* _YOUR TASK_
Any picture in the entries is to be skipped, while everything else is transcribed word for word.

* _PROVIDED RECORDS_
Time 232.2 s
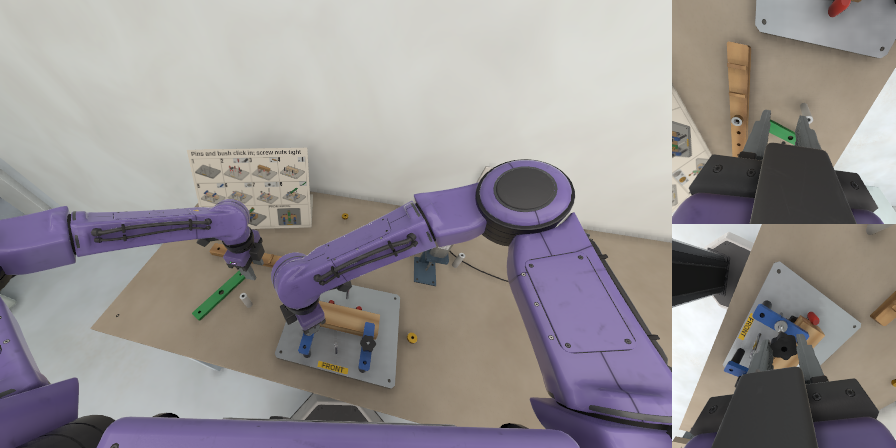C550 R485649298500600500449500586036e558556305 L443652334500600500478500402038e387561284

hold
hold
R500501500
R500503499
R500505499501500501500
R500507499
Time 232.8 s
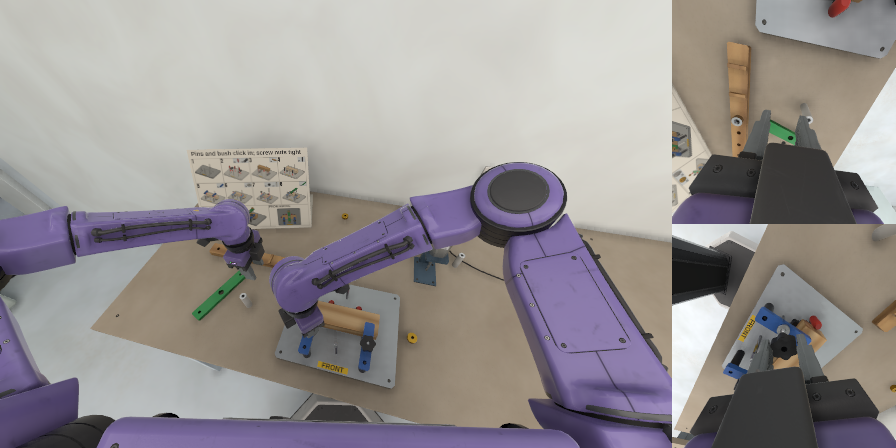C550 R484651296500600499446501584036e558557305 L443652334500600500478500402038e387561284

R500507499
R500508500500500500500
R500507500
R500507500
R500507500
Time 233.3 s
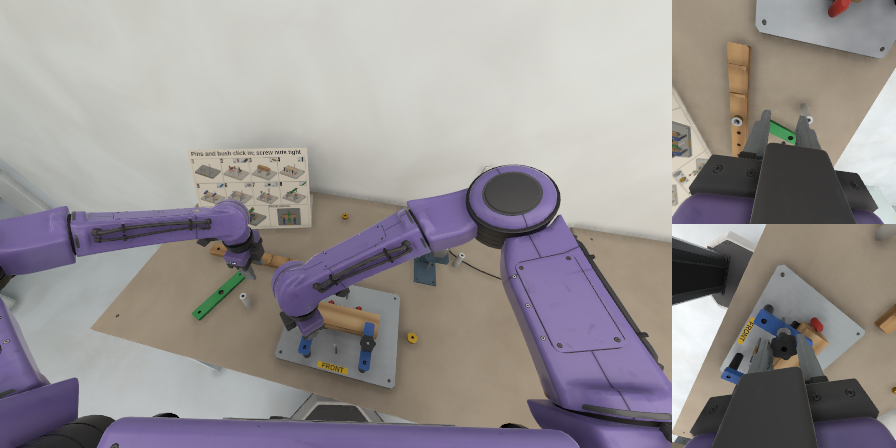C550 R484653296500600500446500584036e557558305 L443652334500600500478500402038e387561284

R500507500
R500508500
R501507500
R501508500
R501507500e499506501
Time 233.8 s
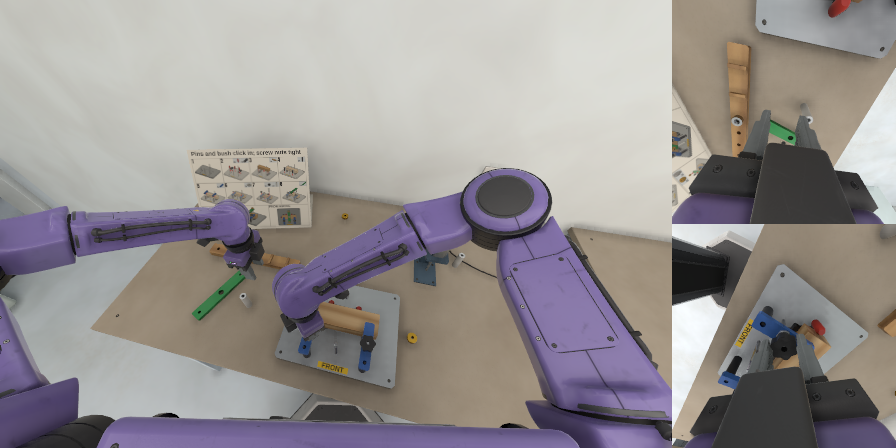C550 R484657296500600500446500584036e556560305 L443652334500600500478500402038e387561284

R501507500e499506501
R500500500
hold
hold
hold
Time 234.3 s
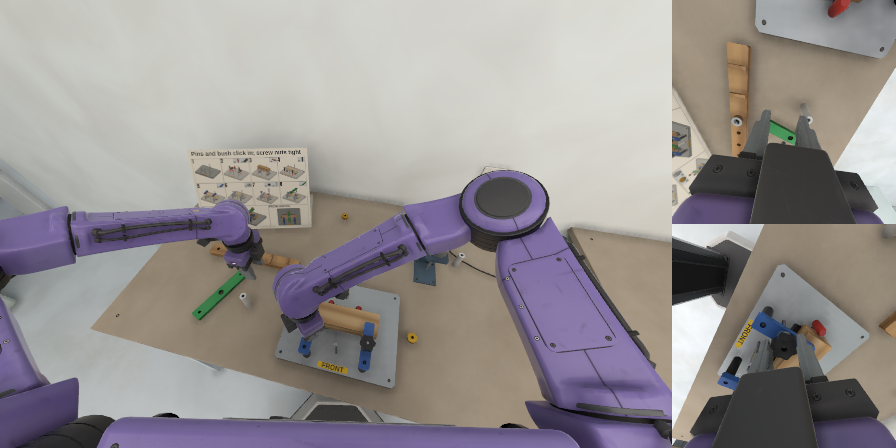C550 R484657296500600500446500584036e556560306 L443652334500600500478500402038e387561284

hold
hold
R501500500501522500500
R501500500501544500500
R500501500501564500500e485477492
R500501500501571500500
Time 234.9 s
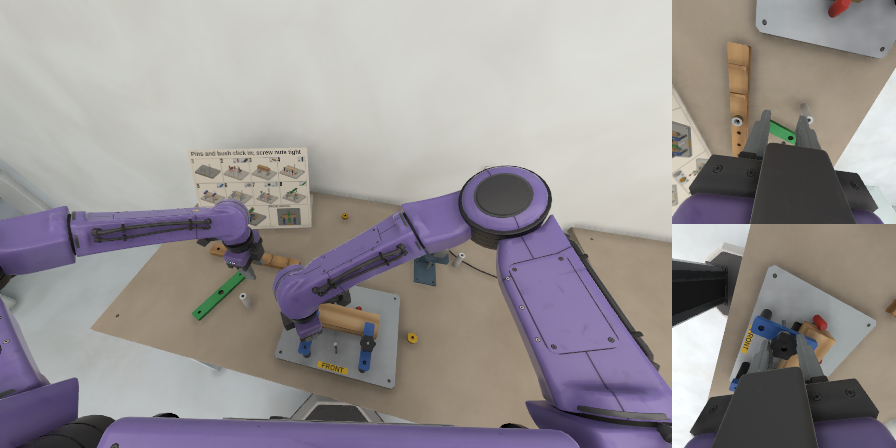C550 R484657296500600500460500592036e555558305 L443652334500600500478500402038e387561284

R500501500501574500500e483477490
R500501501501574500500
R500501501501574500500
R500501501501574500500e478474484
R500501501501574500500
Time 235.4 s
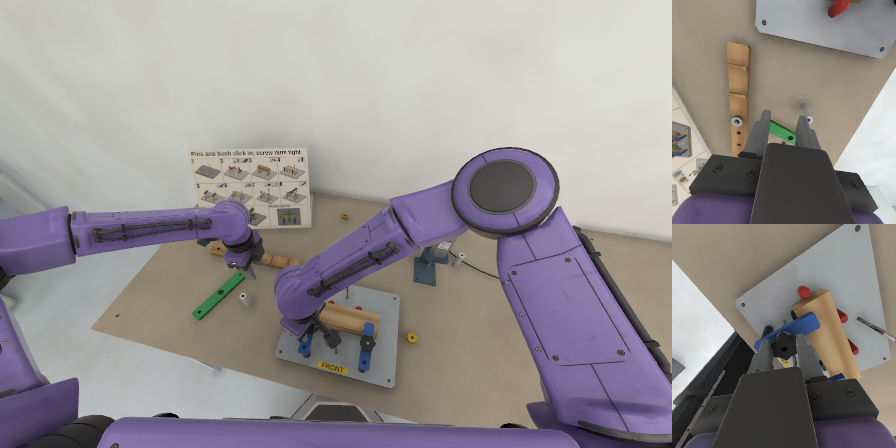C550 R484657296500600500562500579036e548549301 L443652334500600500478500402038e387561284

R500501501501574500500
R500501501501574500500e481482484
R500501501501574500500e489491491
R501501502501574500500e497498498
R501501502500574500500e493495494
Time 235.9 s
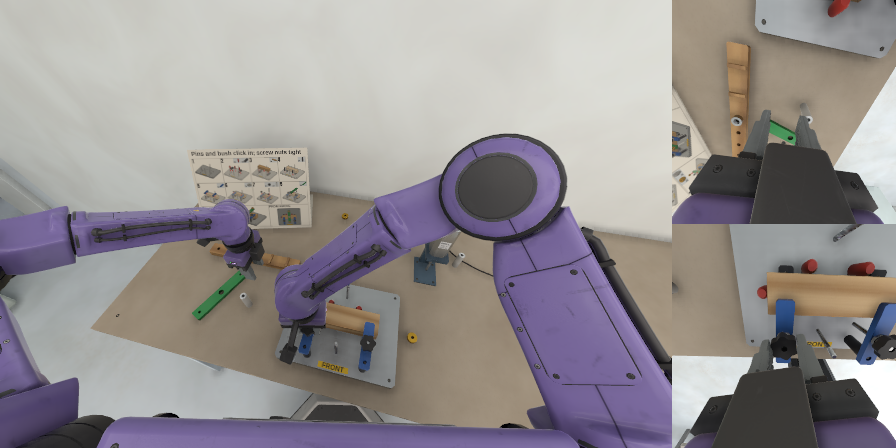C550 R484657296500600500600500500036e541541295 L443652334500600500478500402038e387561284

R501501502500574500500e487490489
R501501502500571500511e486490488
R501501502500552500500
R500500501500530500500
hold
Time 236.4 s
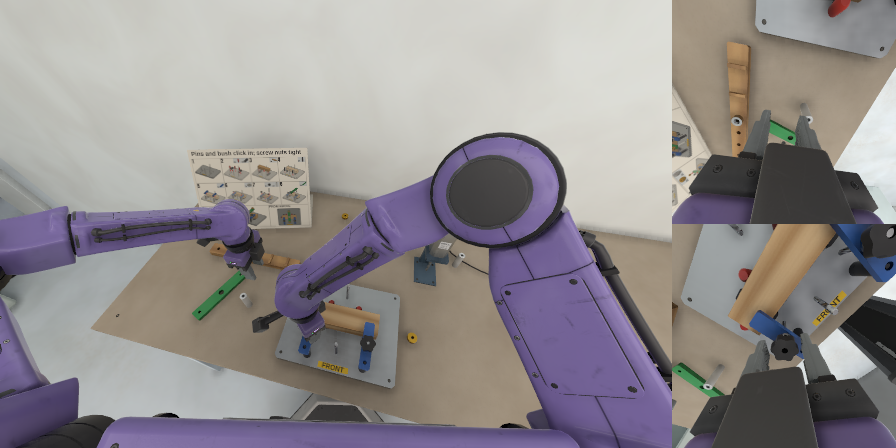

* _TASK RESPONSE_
Time 232.2 s
C550 R485649298500600500449500586036e558556305 L443652334500600500478500402038e387561284

hold
hold
R500501500
R500503499
R500505499501500501500
R500507499
Time 232.8 s
C550 R484651296500600499446501584036e558557305 L443652334500600500478500402038e387561284

R500507499
R500508500500500500500
R500507500
R500507500
R500507500
Time 233.3 s
C550 R484653296500600500446500584036e557558305 L443652334500600500478500402038e387561284

R500507500
R500508500
R501507500
R501508500
R501507500e499506501
Time 233.8 s
C550 R484657296500600500446500584036e556560305 L443652334500600500478500402038e387561284

R501507500e499506501
R500500500
hold
hold
hold
Time 234.3 s
C550 R484657296500600500446500584036e556560306 L443652334500600500478500402038e387561284

hold
hold
R501500500501522500500
R501500500501544500500
R500501500501564500500e485477492
R500501500501571500500
Time 234.9 s
C550 R484657296500600500460500592036e555558305 L443652334500600500478500402038e387561284

R500501500501574500500e483477490
R500501501501574500500
R500501501501574500500
R500501501501574500500e478474484
R500501501501574500500
Time 235.4 s
C550 R484657296500600500562500579036e548549301 L443652334500600500478500402038e387561284

R500501501501574500500
R500501501501574500500e481482484
R500501501501574500500e489491491
R501501502501574500500e497498498
R501501502500574500500e493495494
Time 235.9 s
C550 R484657296500600500600500500036e541541295 L443652334500600500478500402038e387561284

R501501502500574500500e487490489
R501501502500571500511e486490488
R501501502500552500500
R500500501500530500500
hold
Time 236.4 s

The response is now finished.